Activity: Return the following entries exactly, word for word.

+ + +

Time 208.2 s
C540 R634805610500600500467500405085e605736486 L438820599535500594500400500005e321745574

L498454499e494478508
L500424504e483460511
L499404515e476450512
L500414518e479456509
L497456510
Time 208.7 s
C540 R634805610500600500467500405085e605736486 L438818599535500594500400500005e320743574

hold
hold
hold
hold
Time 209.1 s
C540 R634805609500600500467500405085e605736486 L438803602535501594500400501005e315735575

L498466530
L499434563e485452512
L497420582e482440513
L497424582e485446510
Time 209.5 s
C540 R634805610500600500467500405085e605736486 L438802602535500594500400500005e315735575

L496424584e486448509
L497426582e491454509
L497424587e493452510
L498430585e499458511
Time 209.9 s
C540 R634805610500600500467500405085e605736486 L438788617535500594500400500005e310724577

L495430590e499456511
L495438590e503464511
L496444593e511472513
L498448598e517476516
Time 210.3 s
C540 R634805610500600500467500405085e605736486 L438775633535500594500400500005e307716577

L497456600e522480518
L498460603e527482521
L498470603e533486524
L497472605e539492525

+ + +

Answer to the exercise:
Time 208.2 s
C540 R634805610500600500467500405085e605736486 L438820599535500594500400500005e321745574

L498454499e494478508
L500424504e483460511
L499404515e476450512
L500414518e479456509
L497456510
Time 208.7 s
C540 R634805610500600500467500405085e605736486 L438818599535500594500400500005e320743574

hold
hold
hold
hold
Time 209.1 s
C540 R634805609500600500467500405085e605736486 L438803602535501594500400501005e315735575

L498466530
L499434563e485452512
L497420582e482440513
L497424582e485446510
Time 209.5 s
C540 R634805610500600500467500405085e605736486 L438802602535500594500400500005e315735575

L496424584e486448509
L497426582e491454509
L497424587e493452510
L498430585e499458511
Time 209.9 s
C540 R634805610500600500467500405085e605736486 L438788617535500594500400500005e310724577

L495430590e499456511
L495438590e503464511
L496444593e511472513
L498448598e517476516
Time 210.3 s
C540 R634805610500600500467500405085e605736486 L438775633535500594500400500005e307716577

L497456600e522480518
L498460603e527482521
L498470603e533486524
L497472605e539492525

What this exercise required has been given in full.